Contratos com empresas do mesmo grupo

Durante a investigação, o Gecoc também identificou suspeitas de irregularidades em contratos da Operadora Santa Casa Saúde, controlada pela Associação Beneficente Santa Casa de Campo Grande.

Segundo o MPMS, os contratos foram firmados com várias empresas do mesmo grupo econômico. O proprietário delas teria ligação com integrantes da diretoria da Santa Casa.

As empresas também estariam registradas no mesmo endereço. Segundo a investigação, porém, o imóvel estava desocupado. Somente em 2025, a Operadora Santa Casa Saúde teria pago cerca de R$ 9,6 milhões a essas empresas.

Ainda segundo a investigação, contratos, pagamentos e prestações de contas teriam sido omitidos de órgãos de fiscalização. Entre eles estão o Conselho Fiscal da Santa Casa e a Controladoria-Geral do Estado.

A apuração continua para identificar o valor total dos recursos que podem ter sido desviados e a participação de cada investigado.

O nome da operação vem do latim antidotum, que significa antídoto. A palavra é usada para definir uma substância capaz de neutralizar ou impedir a ação de algo nocivo. No sentido figurado, também pode representar uma medida ou solução adotada para combater um problema.

Operação ocorre em meio a crise na Santa Casa

Presidente e diretores da Santa Casa são presos em operação que apura desvios de R$ 4,9 milhões no maior hospital de MS
Batalhão de Choque dá apoio em operação contra desvios da Santa Casa de Campo Grande — Foto: Gabi Cenciarelli/ Reprodução

A operação ocorre poucos dias após a Santa Casa de Campo Grande suspender cirurgias cardíacas pediátricas eletivas. Na terça-feira (8), foi divulgado que crianças que precisam desse tipo de procedimento pelo SUS em Mato Grosso do Sul poderiam ter que viajar para outros estados para serem atendidas.

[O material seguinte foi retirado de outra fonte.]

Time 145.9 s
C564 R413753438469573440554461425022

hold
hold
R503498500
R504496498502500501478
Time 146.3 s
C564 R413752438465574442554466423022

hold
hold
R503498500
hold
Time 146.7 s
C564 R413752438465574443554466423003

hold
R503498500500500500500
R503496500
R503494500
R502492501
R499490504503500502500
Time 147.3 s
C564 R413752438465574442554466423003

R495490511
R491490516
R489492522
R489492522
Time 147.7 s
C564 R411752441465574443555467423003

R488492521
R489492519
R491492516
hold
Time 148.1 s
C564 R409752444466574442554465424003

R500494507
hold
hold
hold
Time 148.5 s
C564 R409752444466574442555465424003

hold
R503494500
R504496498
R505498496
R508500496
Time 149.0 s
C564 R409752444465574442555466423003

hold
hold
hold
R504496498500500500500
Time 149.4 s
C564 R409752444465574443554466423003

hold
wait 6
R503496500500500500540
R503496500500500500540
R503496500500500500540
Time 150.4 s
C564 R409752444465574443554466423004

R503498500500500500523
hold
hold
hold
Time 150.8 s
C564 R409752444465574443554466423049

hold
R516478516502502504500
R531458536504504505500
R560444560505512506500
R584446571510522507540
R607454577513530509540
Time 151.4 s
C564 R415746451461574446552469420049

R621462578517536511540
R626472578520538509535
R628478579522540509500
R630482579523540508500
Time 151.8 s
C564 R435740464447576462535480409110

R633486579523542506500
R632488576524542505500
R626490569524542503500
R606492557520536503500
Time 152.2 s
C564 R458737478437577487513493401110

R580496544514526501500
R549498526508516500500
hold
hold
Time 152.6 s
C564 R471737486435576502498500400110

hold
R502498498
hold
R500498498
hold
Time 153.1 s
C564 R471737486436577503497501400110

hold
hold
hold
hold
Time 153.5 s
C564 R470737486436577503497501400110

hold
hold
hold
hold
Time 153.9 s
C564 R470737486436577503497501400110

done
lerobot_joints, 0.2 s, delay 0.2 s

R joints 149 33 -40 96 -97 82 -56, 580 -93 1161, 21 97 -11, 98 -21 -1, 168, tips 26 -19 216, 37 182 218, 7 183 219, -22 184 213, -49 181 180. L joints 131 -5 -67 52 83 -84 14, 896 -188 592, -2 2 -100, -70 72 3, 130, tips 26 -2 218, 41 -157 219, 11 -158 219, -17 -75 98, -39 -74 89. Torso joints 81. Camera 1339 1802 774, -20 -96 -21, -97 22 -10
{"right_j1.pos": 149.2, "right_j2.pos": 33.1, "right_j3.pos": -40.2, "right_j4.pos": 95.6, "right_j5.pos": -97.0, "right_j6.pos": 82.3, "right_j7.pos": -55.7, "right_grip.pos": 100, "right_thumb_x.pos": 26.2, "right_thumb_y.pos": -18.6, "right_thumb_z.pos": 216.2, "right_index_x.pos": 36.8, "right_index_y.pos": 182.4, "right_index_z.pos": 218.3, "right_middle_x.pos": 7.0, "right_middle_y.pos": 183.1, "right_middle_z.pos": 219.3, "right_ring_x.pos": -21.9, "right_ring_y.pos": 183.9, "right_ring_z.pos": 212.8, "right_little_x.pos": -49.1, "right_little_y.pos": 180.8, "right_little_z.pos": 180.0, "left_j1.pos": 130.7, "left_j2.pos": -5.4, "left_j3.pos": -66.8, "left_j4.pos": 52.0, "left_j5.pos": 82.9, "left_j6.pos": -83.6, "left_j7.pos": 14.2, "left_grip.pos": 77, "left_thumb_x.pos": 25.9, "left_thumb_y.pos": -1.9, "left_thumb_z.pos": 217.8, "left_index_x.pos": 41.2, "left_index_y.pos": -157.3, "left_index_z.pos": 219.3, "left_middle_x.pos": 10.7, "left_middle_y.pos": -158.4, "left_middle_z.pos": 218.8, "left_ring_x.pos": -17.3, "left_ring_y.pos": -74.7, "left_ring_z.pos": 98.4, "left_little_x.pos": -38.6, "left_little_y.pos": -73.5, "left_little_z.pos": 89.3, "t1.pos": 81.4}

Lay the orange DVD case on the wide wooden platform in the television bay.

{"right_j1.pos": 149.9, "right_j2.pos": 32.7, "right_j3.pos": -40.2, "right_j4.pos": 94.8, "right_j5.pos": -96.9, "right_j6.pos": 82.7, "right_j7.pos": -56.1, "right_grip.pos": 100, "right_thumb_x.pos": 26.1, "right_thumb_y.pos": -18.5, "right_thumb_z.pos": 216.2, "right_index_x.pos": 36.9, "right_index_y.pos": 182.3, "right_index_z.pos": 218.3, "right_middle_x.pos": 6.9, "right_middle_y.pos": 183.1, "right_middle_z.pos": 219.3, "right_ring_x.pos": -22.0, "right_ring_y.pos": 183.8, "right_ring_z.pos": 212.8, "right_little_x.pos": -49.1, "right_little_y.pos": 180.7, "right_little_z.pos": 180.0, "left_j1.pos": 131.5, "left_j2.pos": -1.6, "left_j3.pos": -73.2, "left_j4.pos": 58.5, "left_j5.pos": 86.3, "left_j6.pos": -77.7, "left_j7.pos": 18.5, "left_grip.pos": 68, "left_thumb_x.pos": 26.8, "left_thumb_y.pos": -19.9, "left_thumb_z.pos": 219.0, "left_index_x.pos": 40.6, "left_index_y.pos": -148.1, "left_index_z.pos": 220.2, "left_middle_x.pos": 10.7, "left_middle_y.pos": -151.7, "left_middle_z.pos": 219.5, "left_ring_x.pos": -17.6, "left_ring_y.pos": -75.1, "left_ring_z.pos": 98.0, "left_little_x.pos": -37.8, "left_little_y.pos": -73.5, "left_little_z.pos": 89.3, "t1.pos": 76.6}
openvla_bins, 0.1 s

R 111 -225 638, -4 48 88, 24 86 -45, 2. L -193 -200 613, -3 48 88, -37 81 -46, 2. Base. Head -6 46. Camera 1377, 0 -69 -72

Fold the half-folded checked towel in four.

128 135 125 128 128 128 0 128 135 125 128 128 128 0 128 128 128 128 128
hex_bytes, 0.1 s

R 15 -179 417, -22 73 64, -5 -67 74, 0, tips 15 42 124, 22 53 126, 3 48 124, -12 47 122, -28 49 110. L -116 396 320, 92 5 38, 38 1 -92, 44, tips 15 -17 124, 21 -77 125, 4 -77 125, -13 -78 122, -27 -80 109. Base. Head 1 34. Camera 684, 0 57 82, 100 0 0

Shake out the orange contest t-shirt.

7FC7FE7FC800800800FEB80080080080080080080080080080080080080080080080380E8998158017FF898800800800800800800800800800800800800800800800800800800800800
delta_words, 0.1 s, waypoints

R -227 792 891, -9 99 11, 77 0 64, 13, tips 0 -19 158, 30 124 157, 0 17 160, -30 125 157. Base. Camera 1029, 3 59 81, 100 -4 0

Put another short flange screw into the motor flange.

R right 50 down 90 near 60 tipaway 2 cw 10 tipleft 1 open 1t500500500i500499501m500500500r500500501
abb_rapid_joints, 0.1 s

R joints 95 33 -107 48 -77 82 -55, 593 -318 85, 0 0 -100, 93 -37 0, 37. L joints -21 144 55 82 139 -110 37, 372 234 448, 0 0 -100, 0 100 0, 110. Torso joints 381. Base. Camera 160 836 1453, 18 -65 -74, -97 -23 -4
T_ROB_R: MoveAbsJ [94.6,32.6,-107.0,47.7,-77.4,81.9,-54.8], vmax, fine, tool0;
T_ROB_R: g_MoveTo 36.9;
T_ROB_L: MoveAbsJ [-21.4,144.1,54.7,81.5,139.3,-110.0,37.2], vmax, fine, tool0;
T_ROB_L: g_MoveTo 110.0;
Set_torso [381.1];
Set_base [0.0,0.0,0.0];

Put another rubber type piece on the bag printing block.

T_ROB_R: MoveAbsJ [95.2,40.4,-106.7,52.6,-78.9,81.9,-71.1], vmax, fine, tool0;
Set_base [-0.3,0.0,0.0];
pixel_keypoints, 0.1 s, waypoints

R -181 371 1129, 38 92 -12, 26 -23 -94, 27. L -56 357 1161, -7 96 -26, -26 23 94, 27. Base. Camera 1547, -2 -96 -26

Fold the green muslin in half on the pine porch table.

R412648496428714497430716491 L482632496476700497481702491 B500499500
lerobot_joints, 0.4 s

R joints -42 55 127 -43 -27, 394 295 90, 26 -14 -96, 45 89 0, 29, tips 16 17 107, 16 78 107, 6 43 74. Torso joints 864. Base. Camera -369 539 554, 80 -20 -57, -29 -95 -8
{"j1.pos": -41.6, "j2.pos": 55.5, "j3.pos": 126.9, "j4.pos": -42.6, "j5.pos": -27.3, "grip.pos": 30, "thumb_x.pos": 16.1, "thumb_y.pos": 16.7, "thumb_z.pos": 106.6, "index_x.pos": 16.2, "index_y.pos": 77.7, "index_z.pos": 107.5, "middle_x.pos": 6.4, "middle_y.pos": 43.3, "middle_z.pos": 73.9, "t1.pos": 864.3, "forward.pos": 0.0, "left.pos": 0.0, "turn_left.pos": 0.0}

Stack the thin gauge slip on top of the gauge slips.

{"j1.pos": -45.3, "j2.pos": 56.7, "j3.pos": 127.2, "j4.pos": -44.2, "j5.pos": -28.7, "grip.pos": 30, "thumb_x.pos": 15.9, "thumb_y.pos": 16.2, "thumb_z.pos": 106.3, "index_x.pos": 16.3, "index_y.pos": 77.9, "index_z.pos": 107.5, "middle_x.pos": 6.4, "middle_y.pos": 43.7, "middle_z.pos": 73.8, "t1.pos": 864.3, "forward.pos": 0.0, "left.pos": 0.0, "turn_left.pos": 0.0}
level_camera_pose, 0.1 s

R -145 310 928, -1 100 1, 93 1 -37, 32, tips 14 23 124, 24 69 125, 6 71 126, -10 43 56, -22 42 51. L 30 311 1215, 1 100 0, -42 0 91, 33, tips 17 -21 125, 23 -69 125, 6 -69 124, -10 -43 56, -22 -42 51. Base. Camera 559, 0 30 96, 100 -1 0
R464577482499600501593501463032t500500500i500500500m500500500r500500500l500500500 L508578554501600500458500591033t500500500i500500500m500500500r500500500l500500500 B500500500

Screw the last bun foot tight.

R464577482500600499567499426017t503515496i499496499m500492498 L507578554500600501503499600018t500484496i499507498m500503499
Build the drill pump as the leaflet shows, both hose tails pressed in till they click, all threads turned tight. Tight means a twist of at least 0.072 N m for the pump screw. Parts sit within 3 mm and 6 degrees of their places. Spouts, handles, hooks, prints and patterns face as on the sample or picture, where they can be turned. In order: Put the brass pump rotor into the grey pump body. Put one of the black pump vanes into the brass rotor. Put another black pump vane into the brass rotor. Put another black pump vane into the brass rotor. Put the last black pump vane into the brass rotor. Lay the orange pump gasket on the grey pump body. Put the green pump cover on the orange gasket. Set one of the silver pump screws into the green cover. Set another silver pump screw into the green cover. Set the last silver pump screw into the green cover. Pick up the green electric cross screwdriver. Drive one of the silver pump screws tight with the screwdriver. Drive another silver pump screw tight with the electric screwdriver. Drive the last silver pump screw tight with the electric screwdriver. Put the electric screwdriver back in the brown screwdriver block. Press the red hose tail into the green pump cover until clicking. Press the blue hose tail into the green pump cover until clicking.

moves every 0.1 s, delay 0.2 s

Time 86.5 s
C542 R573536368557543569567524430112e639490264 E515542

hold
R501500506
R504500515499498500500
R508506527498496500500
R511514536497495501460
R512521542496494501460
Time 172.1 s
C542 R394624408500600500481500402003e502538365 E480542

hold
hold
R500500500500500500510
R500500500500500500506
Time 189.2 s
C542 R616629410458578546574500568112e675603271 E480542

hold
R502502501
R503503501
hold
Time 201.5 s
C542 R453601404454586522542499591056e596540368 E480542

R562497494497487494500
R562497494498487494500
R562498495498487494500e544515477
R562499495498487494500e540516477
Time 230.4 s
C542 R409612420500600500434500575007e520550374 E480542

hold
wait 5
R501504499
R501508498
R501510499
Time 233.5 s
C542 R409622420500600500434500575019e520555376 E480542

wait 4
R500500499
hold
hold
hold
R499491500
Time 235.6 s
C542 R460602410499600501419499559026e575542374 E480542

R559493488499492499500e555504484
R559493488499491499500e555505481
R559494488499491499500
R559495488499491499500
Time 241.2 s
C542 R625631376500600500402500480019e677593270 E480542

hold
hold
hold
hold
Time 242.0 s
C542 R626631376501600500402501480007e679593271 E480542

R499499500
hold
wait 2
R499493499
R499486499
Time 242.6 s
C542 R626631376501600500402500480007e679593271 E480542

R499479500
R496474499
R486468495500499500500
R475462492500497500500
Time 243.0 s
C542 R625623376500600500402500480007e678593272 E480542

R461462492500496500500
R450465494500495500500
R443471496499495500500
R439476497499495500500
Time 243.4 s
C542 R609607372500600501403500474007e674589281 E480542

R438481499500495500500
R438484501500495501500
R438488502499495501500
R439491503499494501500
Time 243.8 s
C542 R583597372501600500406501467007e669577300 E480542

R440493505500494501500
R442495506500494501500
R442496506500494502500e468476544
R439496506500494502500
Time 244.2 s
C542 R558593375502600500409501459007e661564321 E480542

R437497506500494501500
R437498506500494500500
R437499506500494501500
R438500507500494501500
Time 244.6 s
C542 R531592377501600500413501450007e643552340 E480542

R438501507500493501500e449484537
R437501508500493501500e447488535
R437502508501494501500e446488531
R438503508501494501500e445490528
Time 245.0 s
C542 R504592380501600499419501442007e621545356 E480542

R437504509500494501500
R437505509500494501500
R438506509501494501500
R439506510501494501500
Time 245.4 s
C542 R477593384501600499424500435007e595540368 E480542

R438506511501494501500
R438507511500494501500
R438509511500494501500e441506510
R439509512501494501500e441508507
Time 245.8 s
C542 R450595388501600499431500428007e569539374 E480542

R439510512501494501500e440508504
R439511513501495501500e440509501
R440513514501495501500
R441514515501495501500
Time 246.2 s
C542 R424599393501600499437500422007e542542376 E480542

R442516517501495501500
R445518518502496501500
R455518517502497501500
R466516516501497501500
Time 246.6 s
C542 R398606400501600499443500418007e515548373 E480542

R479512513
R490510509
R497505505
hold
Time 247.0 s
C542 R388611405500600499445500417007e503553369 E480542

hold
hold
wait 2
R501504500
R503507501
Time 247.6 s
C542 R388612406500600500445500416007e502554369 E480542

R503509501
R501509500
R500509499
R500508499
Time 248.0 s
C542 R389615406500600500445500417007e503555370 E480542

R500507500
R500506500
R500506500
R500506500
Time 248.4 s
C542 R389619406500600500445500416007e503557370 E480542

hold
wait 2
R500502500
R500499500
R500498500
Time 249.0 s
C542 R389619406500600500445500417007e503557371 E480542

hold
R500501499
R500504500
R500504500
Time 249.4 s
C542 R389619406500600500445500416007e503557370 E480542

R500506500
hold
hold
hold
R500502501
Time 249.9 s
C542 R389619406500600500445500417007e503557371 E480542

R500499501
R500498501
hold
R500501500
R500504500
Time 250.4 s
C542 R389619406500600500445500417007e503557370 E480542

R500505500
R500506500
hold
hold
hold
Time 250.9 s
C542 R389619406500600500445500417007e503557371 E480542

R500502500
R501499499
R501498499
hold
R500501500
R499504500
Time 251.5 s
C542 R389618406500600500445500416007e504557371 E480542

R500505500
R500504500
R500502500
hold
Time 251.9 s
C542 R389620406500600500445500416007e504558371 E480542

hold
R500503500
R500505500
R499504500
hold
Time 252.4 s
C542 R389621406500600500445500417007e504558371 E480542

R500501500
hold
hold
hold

A Santa Casa é referência nesse tipo de atendimento no estado. Segundo o Sindicato dos Médicos de Mato Grosso do Sul (Sinmed-MS), é a única unidade credenciada pelo SUS em Mato Grosso do Sul para realizar cirurgias cardíacas pediátricas de alta complexidade.

A suspensão dos procedimentos eletivos ocorre desde 29 de julho. Segundo o sindicato, atendimentos ambulatoriais também foram suspensos.

Segundo o hospital, a medida foi tomada pela falta de médicos especializados. Dos dois cirurgiões que atuavam no serviço, um está afastado por um problema grave de saúde e a outra profissional pediu rescisão do contrato. A Santa Casa afirmou que a especialidade é de alta complexidade e que há poucos profissionais disponíveis, o que dificulta a recomposição da equipe.

O hospital também afirmou que a manutenção do atendimento pelo SUS depende do cumprimento das obrigações contratuais pelos órgãos públicos. Segundo a instituição, ainda há desequilíbrio financeiro no contrato, que afeta a manutenção de equipes, medicamentos e insumos. Sobre o aporte de R$ 4 milhões anunciado publicamente, a Santa Casa disse que ainda não recebeu o dinheiro.

O que diz a Santa Casa?

A Santa Casa se manifestou por nota. Leia a íntegra abaixo:

“A Associação Beneficente Santa Casa de Campo Grande informa que está prestando atendimento às autoridades responsáveis pela operação realizada nesta sexta-feira (11), colocando-se à disposição para fornecer as informações e os esclarecimentos que forem formalmente solicitados. A instituição respeita e acompanha o trabalho das autoridades competentes e, neste momento, aguarda a liberação do acesso aos autos para conhecer oficialmente o conteúdo das acusações e, a partir disso, poder se manifestar de forma adequada sobre os fatos. A Santa Casa reforça que os atendimentos à população seguem normalmente, sem qualquer prejuízo à assistência aos pacientes”.